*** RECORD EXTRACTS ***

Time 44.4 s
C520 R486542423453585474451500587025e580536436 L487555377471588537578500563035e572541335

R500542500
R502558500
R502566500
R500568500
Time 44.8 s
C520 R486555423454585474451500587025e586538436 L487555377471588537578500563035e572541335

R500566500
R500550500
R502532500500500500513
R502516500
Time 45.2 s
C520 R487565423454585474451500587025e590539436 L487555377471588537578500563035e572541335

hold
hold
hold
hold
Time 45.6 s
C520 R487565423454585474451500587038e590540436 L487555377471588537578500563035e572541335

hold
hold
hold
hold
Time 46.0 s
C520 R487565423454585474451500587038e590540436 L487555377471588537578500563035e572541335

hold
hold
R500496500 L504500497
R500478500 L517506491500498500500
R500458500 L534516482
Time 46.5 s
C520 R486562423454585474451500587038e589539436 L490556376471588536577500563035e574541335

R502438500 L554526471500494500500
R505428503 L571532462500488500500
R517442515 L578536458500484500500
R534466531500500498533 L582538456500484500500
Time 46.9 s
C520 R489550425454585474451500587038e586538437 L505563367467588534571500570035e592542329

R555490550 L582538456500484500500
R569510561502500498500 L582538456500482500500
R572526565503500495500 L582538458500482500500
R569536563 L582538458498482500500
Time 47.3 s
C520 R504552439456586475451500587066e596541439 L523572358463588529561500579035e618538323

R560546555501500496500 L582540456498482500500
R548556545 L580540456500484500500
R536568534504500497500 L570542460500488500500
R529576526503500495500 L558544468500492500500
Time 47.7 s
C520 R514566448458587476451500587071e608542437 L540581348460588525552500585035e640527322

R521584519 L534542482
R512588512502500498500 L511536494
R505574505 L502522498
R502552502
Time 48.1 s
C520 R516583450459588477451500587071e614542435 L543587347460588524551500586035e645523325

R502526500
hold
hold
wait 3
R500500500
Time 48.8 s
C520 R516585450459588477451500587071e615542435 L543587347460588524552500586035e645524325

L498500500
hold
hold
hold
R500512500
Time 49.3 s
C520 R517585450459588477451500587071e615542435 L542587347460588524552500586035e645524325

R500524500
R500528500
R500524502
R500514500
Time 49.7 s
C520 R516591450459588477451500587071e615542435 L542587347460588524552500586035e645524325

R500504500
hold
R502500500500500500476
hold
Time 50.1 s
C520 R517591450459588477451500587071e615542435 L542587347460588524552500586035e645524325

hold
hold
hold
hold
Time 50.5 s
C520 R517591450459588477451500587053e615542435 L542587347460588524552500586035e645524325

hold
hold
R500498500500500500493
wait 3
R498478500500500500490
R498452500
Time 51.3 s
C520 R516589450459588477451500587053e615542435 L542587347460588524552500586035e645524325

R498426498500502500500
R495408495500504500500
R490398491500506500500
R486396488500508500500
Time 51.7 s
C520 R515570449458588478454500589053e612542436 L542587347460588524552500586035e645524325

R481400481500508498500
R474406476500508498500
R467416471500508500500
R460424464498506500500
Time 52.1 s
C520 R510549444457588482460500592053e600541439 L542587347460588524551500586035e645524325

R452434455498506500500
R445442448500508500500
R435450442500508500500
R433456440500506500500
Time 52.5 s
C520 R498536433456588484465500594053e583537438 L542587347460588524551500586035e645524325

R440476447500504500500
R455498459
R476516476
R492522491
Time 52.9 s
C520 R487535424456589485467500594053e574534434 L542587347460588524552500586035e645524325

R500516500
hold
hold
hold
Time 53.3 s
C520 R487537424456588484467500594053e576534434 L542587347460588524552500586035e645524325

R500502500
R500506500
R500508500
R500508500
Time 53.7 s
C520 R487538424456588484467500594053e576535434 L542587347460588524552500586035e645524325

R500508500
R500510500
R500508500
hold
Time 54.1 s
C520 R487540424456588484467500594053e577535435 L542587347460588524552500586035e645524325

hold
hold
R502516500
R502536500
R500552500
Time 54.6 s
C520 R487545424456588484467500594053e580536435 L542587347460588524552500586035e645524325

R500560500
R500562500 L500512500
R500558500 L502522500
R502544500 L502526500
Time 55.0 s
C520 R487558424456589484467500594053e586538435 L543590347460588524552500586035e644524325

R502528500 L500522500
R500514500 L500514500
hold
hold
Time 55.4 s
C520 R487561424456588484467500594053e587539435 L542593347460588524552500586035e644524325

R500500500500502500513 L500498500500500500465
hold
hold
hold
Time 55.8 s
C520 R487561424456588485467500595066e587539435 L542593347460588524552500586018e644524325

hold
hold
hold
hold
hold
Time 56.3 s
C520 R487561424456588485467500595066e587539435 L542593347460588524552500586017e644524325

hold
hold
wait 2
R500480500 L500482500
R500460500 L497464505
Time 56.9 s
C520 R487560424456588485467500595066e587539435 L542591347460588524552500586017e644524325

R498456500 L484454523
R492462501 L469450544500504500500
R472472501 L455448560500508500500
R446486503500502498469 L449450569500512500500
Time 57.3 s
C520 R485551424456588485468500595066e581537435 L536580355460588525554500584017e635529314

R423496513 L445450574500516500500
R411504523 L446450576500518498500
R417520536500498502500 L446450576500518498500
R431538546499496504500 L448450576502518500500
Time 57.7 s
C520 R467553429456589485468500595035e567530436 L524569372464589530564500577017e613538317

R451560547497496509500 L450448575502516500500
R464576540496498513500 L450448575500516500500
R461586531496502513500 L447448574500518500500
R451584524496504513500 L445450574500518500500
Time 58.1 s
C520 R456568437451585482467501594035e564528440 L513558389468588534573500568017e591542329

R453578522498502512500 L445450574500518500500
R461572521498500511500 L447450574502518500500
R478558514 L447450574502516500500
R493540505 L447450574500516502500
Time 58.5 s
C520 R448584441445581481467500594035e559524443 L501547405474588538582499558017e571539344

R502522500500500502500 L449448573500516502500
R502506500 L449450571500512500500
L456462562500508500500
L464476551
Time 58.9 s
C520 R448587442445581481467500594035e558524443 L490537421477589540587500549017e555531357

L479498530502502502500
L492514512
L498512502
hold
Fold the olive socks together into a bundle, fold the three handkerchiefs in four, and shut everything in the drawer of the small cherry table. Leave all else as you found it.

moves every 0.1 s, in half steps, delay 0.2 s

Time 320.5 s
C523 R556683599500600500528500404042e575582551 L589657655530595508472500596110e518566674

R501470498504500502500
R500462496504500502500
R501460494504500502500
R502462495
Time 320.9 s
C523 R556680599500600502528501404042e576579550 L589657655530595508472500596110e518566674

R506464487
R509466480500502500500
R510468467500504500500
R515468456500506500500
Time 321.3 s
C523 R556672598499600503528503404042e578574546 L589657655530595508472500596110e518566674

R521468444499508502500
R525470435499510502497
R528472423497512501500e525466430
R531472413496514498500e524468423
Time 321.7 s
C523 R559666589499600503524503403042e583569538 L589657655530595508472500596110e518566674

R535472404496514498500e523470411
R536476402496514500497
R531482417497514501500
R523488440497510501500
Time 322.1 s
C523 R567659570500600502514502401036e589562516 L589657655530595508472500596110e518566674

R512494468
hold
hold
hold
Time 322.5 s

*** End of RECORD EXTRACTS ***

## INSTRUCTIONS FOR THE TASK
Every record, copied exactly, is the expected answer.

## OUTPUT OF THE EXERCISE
Time 44.4 s
C520 R486542423453585474451500587025e580536436 L487555377471588537578500563035e572541335

R500542500
R502558500
R502566500
R500568500
Time 44.8 s
C520 R486555423454585474451500587025e586538436 L487555377471588537578500563035e572541335

R500566500
R500550500
R502532500500500500513
R502516500
Time 45.2 s
C520 R487565423454585474451500587025e590539436 L487555377471588537578500563035e572541335

hold
hold
hold
hold
Time 45.6 s
C520 R487565423454585474451500587038e590540436 L487555377471588537578500563035e572541335

hold
hold
hold
hold
Time 46.0 s
C520 R487565423454585474451500587038e590540436 L487555377471588537578500563035e572541335

hold
hold
R500496500 L504500497
R500478500 L517506491500498500500
R500458500 L534516482
Time 46.5 s
C520 R486562423454585474451500587038e589539436 L490556376471588536577500563035e574541335

R502438500 L554526471500494500500
R505428503 L571532462500488500500
R517442515 L578536458500484500500
R534466531500500498533 L582538456500484500500
Time 46.9 s
C520 R489550425454585474451500587038e586538437 L505563367467588534571500570035e592542329

R555490550 L582538456500484500500
R569510561502500498500 L582538456500482500500
R572526565503500495500 L582538458500482500500
R569536563 L582538458498482500500
Time 47.3 s
C520 R504552439456586475451500587066e596541439 L523572358463588529561500579035e618538323

R560546555501500496500 L582540456498482500500
R548556545 L580540456500484500500
R536568534504500497500 L570542460500488500500
R529576526503500495500 L558544468500492500500
Time 47.7 s
C520 R514566448458587476451500587071e608542437 L540581348460588525552500585035e640527322

R521584519 L534542482
R512588512502500498500 L511536494
R505574505 L502522498
R502552502
Time 48.1 s
C520 R516583450459588477451500587071e614542435 L543587347460588524551500586035e645523325

R502526500
hold
hold
wait 3
R500500500
Time 48.8 s
C520 R516585450459588477451500587071e615542435 L543587347460588524552500586035e645524325

L498500500
hold
hold
hold
R500512500
Time 49.3 s
C520 R517585450459588477451500587071e615542435 L542587347460588524552500586035e645524325

R500524500
R500528500
R500524502
R500514500
Time 49.7 s
C520 R516591450459588477451500587071e615542435 L542587347460588524552500586035e645524325

R500504500
hold
R502500500500500500476
hold
Time 50.1 s
C520 R517591450459588477451500587071e615542435 L542587347460588524552500586035e645524325

hold
hold
hold
hold
Time 50.5 s
C520 R517591450459588477451500587053e615542435 L542587347460588524552500586035e645524325

hold
hold
R500498500500500500493
wait 3
R498478500500500500490
R498452500
Time 51.3 s
C520 R516589450459588477451500587053e615542435 L542587347460588524552500586035e645524325

R498426498500502500500
R495408495500504500500
R490398491500506500500
R486396488500508500500
Time 51.7 s
C520 R515570449458588478454500589053e612542436 L542587347460588524552500586035e645524325

R481400481500508498500
R474406476500508498500
R467416471500508500500
R460424464498506500500
Time 52.1 s
C520 R510549444457588482460500592053e600541439 L542587347460588524551500586035e645524325

R452434455498506500500
R445442448500508500500
R435450442500508500500
R433456440500506500500
Time 52.5 s
C520 R498536433456588484465500594053e583537438 L542587347460588524551500586035e645524325

R440476447500504500500
R455498459
R476516476
R492522491
Time 52.9 s
C520 R487535424456589485467500594053e574534434 L542587347460588524552500586035e645524325

R500516500
hold
hold
hold
Time 53.3 s
C520 R487537424456588484467500594053e576534434 L542587347460588524552500586035e645524325

R500502500
R500506500
R500508500
R500508500
Time 53.7 s
C520 R487538424456588484467500594053e576535434 L542587347460588524552500586035e645524325

R500508500
R500510500
R500508500
hold
Time 54.1 s
C520 R487540424456588484467500594053e577535435 L542587347460588524552500586035e645524325

hold
hold
R502516500
R502536500
R500552500
Time 54.6 s
C520 R487545424456588484467500594053e580536435 L542587347460588524552500586035e645524325

R500560500
R500562500 L500512500
R500558500 L502522500
R502544500 L502526500
Time 55.0 s
C520 R487558424456589484467500594053e586538435 L543590347460588524552500586035e644524325

R502528500 L500522500
R500514500 L500514500
hold
hold
Time 55.4 s
C520 R487561424456588484467500594053e587539435 L542593347460588524552500586035e644524325

R500500500500502500513 L500498500500500500465
hold
hold
hold
Time 55.8 s
C520 R487561424456588485467500595066e587539435 L542593347460588524552500586018e644524325

hold
hold
hold
hold
hold
Time 56.3 s
C520 R487561424456588485467500595066e587539435 L542593347460588524552500586017e644524325

hold
hold
wait 2
R500480500 L500482500
R500460500 L497464505
Time 56.9 s
C520 R487560424456588485467500595066e587539435 L542591347460588524552500586017e644524325

R498456500 L484454523
R492462501 L469450544500504500500
R472472501 L455448560500508500500
R446486503500502498469 L449450569500512500500
Time 57.3 s
C520 R485551424456588485468500595066e581537435 L536580355460588525554500584017e635529314

R423496513 L445450574500516500500
R411504523 L446450576500518498500
R417520536500498502500 L446450576500518498500
R431538546499496504500 L448450576502518500500
Time 57.7 s
C520 R467553429456589485468500595035e567530436 L524569372464589530564500577017e613538317

R451560547497496509500 L450448575502516500500
R464576540496498513500 L450448575500516500500
R461586531496502513500 L447448574500518500500
R451584524496504513500 L445450574500518500500
Time 58.1 s
C520 R456568437451585482467501594035e564528440 L513558389468588534573500568017e591542329

R453578522498502512500 L445450574500518500500
R461572521498500511500 L447450574502518500500
R478558514 L447450574502516500500
R493540505 L447450574500516502500
Time 58.5 s
C520 R448584441445581481467500594035e559524443 L501547405474588538582499558017e571539344

R502522500500500502500 L449448573500516502500
R502506500 L449450571500512500500
L456462562500508500500
L464476551
Time 58.9 s
C520 R448587442445581481467500594035e558524443 L490537421477589540587500549017e555531357

L479498530502502502500
L492514512
L498512502
hold
Fold the olive socks together into a bundle, fold the three handkerchiefs in four, and shut everything in the drawer of the small cherry table. Leave all else as you found it.

moves every 0.1 s, in half steps, delay 0.2 s

Time 320.5 s
C523 R556683599500600500528500404042e575582551 L589657655530595508472500596110e518566674

R501470498504500502500
R500462496504500502500
R501460494504500502500
R502462495
Time 320.9 s
C523 R556680599500600502528501404042e576579550 L589657655530595508472500596110e518566674

R506464487
R509466480500502500500
R510468467500504500500
R515468456500506500500
Time 321.3 s
C523 R556672598499600503528503404042e578574546 L589657655530595508472500596110e518566674

R521468444499508502500
R525470435499510502497
R528472423497512501500e525466430
R531472413496514498500e524468423
Time 321.7 s
C523 R559666589499600503524503403042e583569538 L589657655530595508472500596110e518566674

R535472404496514498500e523470411
R536476402496514500497
R531482417497514501500
R523488440497510501500
Time 322.1 s
C523 R567659570500600502514502401036e589562516 L589657655530595508472500596110e518566674

R512494468
hold
hold
hold
Time 322.5 s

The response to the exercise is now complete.